ABC's Method in Language Learning Skills

Published By Melissa (1507042035)

When we heard the word language, perhaps most of us will think that language is the tools or the symbols which is used for communication with one another. You might have come up with this definition because we know that we used language to communicate with one another. But only a few of us know or study about how the process of the language learning.
Some questions are emerged when we talk about how the process of the language learning. Where does the learning take place? How can a person ensure success in language learning? And maybe one of the question which is emerged is ‘What are the strategies does the learner use?' These are some questions which will be answered by the writer in this paper.
In order to find the answers of those questions, we must ascertain the core and the fundamental issues to be discussed: defining the focus of our inquiry. Since this paper discuss about Language Skills Learning and learning couldn’t be separated with teaching. So, let’s try to define those two terms first; learning and teaching.
Learning and teaching is two terms which cannot be defined apart because we know that learning is the process of getting and acquiring knowledge or new informations consciously by study, experience or instruction (Kimble and Garmezy 1963 : 133). Similary, teaching, which is implied in the first definition of learning maybe define as transferring the knowledge, giving an instruction and guiding in the study of something to the learner.

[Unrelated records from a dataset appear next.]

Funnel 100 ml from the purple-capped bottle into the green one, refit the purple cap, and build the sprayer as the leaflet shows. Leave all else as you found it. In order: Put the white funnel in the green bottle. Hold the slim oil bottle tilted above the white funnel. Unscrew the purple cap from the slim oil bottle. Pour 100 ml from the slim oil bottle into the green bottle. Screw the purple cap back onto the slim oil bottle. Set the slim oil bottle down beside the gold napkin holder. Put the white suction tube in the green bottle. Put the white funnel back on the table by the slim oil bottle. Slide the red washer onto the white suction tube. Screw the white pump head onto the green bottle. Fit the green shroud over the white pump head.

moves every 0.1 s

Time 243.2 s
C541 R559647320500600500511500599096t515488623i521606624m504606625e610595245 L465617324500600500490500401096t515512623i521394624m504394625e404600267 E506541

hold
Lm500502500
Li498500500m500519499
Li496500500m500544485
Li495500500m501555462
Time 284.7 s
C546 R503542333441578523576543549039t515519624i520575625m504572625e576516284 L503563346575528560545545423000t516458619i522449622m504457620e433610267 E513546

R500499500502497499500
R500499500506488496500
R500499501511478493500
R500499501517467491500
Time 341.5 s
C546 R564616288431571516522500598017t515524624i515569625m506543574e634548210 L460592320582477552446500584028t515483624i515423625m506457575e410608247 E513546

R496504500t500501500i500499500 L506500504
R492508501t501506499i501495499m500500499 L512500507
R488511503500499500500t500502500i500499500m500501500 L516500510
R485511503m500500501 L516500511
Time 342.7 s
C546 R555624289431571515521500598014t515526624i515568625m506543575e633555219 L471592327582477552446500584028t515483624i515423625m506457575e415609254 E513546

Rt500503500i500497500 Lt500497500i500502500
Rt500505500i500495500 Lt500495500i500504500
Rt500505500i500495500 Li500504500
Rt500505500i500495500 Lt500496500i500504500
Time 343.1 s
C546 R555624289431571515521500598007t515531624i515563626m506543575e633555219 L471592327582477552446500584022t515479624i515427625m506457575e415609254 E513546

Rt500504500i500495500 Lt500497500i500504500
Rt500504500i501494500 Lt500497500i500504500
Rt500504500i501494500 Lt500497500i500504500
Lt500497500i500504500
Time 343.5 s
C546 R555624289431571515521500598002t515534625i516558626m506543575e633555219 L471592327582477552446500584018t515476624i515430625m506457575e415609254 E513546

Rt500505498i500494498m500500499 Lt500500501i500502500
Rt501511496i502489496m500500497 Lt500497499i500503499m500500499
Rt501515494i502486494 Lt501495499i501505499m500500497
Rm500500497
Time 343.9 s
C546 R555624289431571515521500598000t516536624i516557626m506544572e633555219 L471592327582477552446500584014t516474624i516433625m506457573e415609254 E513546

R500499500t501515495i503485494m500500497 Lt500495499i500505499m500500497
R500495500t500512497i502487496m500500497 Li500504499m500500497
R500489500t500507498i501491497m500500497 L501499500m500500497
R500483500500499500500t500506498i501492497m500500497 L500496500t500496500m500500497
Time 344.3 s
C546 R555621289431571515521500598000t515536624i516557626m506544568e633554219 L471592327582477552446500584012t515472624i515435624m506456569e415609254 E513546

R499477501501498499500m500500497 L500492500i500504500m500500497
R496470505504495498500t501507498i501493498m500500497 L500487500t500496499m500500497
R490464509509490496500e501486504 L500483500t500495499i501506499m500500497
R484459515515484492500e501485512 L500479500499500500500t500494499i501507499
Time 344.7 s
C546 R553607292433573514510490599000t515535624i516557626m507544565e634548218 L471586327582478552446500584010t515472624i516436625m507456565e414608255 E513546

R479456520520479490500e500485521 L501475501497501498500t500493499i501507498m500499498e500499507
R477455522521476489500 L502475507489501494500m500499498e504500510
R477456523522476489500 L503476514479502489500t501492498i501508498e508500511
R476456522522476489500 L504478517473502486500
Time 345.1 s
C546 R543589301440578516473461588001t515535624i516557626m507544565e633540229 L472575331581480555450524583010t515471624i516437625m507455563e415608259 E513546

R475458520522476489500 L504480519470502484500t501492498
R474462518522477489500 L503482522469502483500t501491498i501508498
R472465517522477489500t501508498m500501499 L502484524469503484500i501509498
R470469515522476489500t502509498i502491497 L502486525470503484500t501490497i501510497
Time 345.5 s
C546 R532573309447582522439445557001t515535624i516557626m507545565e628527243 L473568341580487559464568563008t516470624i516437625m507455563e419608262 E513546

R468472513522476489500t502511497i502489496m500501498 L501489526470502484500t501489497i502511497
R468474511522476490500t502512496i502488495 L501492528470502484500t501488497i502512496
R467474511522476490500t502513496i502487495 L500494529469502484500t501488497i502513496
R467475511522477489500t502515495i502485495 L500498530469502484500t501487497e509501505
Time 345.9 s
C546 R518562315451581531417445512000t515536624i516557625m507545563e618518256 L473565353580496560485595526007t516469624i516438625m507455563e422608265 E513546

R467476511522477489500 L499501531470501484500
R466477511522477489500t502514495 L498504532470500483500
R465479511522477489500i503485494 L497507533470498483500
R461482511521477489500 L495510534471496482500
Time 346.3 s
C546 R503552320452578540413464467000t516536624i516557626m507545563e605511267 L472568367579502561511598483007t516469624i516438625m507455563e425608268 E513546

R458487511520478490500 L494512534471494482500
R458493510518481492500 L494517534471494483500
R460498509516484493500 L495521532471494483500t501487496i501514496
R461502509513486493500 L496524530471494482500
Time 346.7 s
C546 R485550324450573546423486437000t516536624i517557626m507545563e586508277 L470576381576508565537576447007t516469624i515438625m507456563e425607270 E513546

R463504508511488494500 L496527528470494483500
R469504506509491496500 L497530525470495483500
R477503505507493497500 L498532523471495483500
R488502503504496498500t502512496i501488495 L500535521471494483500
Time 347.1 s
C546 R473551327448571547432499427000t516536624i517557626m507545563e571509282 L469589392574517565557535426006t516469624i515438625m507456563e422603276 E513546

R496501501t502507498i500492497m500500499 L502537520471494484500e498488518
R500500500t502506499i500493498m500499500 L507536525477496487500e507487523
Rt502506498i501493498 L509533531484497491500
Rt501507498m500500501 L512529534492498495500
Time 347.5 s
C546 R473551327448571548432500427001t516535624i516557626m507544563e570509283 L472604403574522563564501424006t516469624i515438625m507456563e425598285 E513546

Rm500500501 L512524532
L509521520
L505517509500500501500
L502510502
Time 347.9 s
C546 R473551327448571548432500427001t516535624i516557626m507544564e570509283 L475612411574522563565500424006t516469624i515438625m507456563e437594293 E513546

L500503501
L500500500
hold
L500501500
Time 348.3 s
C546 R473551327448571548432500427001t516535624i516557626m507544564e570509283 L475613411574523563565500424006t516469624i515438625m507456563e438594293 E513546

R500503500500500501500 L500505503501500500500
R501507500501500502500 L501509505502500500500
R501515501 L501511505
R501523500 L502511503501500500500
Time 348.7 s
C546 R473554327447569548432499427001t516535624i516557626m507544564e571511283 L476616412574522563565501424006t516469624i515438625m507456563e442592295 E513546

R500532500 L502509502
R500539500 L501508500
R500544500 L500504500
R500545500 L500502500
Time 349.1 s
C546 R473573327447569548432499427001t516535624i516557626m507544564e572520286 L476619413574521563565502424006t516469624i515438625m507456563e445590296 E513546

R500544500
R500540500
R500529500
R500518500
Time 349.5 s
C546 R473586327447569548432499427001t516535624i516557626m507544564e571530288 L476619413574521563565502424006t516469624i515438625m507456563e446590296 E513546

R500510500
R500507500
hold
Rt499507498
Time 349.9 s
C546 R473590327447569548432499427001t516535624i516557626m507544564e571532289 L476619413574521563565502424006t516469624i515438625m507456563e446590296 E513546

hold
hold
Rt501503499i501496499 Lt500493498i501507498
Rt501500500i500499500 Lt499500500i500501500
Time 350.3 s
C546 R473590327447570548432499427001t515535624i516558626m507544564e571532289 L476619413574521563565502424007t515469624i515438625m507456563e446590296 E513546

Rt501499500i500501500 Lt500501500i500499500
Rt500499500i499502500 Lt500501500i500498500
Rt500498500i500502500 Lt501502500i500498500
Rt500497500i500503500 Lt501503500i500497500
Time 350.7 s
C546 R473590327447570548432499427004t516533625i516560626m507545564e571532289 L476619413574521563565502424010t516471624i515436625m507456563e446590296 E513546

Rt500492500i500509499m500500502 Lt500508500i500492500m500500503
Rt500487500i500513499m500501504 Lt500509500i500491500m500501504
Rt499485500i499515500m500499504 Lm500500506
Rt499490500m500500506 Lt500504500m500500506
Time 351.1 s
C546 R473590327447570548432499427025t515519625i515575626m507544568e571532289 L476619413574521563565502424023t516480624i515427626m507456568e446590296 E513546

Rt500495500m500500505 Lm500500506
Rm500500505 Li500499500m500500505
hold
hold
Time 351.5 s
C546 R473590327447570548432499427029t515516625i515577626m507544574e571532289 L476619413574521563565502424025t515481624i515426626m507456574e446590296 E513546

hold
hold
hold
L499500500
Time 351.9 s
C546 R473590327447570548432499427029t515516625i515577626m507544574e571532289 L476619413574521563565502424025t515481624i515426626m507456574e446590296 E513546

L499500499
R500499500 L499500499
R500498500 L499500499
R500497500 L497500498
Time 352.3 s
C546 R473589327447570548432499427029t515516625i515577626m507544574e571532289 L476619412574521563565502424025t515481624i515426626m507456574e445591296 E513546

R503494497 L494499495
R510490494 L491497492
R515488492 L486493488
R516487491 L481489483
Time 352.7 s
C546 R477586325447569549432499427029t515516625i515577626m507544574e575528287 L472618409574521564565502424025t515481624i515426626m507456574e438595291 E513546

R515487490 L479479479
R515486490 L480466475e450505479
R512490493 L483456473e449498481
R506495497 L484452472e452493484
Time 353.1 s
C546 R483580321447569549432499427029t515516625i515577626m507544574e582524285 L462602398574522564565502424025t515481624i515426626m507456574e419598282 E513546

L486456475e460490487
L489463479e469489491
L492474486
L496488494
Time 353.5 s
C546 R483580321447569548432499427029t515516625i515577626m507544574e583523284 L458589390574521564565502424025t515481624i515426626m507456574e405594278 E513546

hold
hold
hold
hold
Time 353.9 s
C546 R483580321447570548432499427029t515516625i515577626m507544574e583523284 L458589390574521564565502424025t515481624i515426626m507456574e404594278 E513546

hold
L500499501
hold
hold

The Four Basic Language Skills
When we learn a language, there are four skills that we need for complete communication. When we learn language, we are generally taught and assessed in terms of the ‘four skills’: listening, speaking, reading, and writing. Listening and reading are known as ‘receptive’ skills while speaking and writing are known as ‘productive’ skills. And in the case of being success to learn language, all language learners will need to develop their skills in each of these areas. Not only that, the person’s prior knowledge, attitudes, personality, learning styles, skills and motivation, to mention a few, are all factors related to the eventual outcome of the language study.
A further importance for ensuring the learner to be success in learning language is the consciousness of the teacher to find a good teaching style, the classroom techniques and know the principles of teaching. We can say that not only the learner need to develop their skills in each of those four areas but the teachers also need to find their appropriate techniques of teaching the students.

As a teacher of language, we must be able to know about our students and how the way they learn. Because as we know a teacher is one of a basic need for a learner. As the writer clarified in the first chapter that teaching activity cannot be apart from learning activity.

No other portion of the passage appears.